Prácticamente, desde la DANA no ha vuelto a llover más que algún chaparrón ocasional. Sin embargo, la cicatriz de la altura de la inundación sigue viva y enmohecida en el Centro Ocupacional Oriol. Un centro de día y residencial en el que convivían 28 discapacitados y que fue arrasado por la riada. Una capa de barro cubre todo el suelo, una silla de ruedas embarrada ocupa el lugar de la conserjería, las habitaciones y dependencias permanecen inservibles.
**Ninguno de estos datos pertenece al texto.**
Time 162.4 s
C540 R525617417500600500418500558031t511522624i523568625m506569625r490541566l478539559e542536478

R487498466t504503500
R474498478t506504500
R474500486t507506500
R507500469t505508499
Solo quedan algunos murales de cartulina confeccionados por los usuarios, una máquina encuadernadora con destino a la chatarra y unos cuantos trofeos en una vitrina que vivió tiempos mejores.

“Sobre las 10 se puso a llover”, rememora María del Mar, conserje del centro. Ella, dos cocineras, cuatro monitores y una psicóloga daban atención a los 16 usuarios que estaban allí cuando “empezó a entrar agua por todas partes”. La ubicación del centro, junto a la sierra, se convirtió en una trampa. “Nos tuvieron que rescatar con lanchas”, relata la conserje. Mientras, se encargaron de tranquilizar a los residentes. “Estaban muy asustados, porque esta era su casa y la estaban perdiendo”.

Miembros de la UME ayudan en las labores de rescate de Orihuela tras las inundaciones provocadas por la gota fría en 2019.
Miembros de la UME ayudan en las labores de rescate de Orihuela tras las inundaciones provocadas por la gota fría en 2019.UME

Tras un año de tumbos por diversas localidades de la comarca, recalarán en un inmueble en Hurchillo, una de las muchas pedanías oriolanas, que van a convertir en viviendas para residente, explica su directora, Lola Fabregat. El local arrasado por el diluvio quedará, una vez recuperado, como centro de día.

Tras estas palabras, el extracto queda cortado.